Valeriy Kim was promoted to CFO of Freedom Holding Corp. (Nasdaq: FRHC), a diversified financial services conglomerate. Kim succeeds Evgeny Ler, who has served as the company's CFO since 2015. Ler is expected to serve as a special advisor to CEO Timur Turlov, focusing on financing and M&A activities. Kim most recently served as VP of finance of Freedom Holding Corp. and CEO at Freedom Holding Operations LLP, a subsidiary. Kim previously served as CFO of Freedom Finance Global PLC, also a company subsidiary, from 2020-2024.
Big Deal
Global M&A is on track for its second-highest year ever in 2026, according to Bain & Company’s midyear report.
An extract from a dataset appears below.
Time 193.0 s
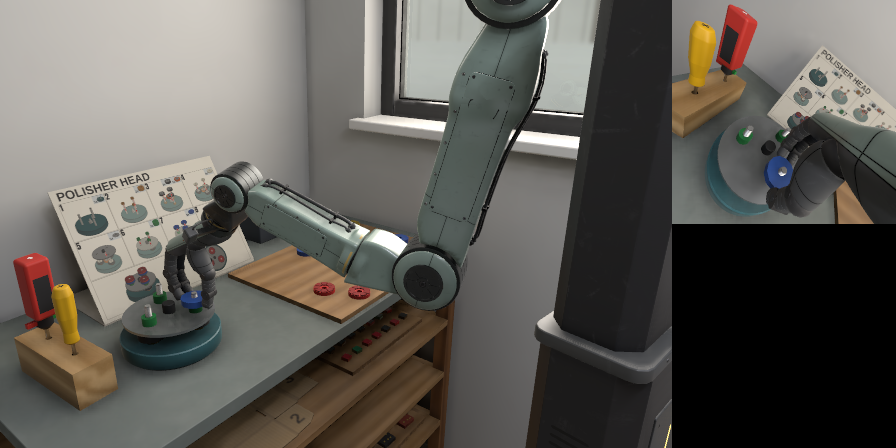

Deal value is up 41% year over year to $2.4 trillion in the first five months, and megadeals are driving a broad-based resurgence across sectors and regions.
But Bain warns that acquirers now face an AI “winner’s paradox”: they must execute ambitious, often $10 billion-plus strategic transactions while simultaneously delivering complex AI transformations, especially as AI’s impact extends well beyond the tech sector.
The report highlights Europe as a hot spot for large strategic deals, notes a rising mix of stock-plus-cash financing, and shows that megadeals typically take years to fully integrate—raising the stakes for leaders trying to capture synergies and modernize workflows at the same time. Bain argues that winning companies will treat integration as a critical moment to accelerate AI ambitions, use AI to identify and validate cost synergies faster, and ground their M&A playbooks in six core questions on AI’s role in deal theses, value creation, transformation, leadership, and integration management.
Going deeper
Can AI models be persuaded? A piece in Wharton’s business journal explores new research from Wharton’s Generative AI Labs suggesting that safeguards designed to prevent misuse may be vulnerable to the same psychological tactics that influence people.
The researchers tested models from three leading AI labs—OpenAI’s GPT-5 Mini, Anthropic’s Claude Haiku 4.5, and Google’s Gemini 3 Flash—by having 126,000 “conversations” with them. They found that well-known persuasion tactics such as “authority” and “social proof,” whereby people defer to experts or follow the crowd, could cajole models into overriding their own defenses, leading them to comply with dubious requests they should reject, including asks to help synthesize controlled substances such as opioids.
Overheard
“It’s an accountability driver. It doesn’t solve problems for you, but it tells you your problems.”
—Patrick Sheehan, VP of value-based care at intelligent health devices company Withings, said this of wearables that measure users’ health data during the Fortune Brainstorm Tech conference in Aspen this month. Sheehan argued that the real challenge is what to do with all that data now that people have detailed information about themselves—and, more importantly, identifying the exact behaviors they need to change. “The wearable paired with the action or an intervention is solving a problem,” Sheehan said.